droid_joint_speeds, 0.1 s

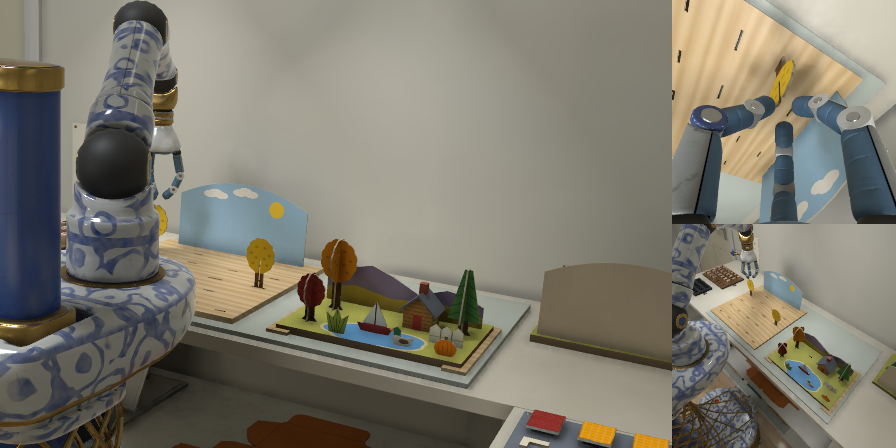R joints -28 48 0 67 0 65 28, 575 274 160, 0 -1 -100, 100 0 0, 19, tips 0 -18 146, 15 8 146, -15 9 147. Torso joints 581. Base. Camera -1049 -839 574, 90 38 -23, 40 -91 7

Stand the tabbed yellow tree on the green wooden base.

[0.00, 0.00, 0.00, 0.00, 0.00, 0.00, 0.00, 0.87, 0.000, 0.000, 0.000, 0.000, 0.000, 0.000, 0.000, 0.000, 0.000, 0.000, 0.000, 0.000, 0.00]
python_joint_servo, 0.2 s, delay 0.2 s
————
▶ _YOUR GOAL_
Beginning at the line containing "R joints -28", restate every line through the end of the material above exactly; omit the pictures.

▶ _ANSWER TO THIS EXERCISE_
R joints -28 48 0 67 0 65 28, 575 274 160, 0 -1 -100, 100 0 0, 19, tips 0 -18 146, 15 8 146, -15 9 147. Torso joints 581. Base. Camera -1049 -839 574, 90 38 -23, 40 -91 7

Stand the tabbed yellow tree on the green wooden base.

[0.00, 0.00, 0.00, 0.00, 0.00, 0.00, 0.00, 0.87, 0.000, 0.000, 0.000, 0.000, 0.000, 0.000, 0.000, 0.000, 0.000, 0.000, 0.000, 0.000, 0.00]
python_joint_servo, 0.2 s, delay 0.2 s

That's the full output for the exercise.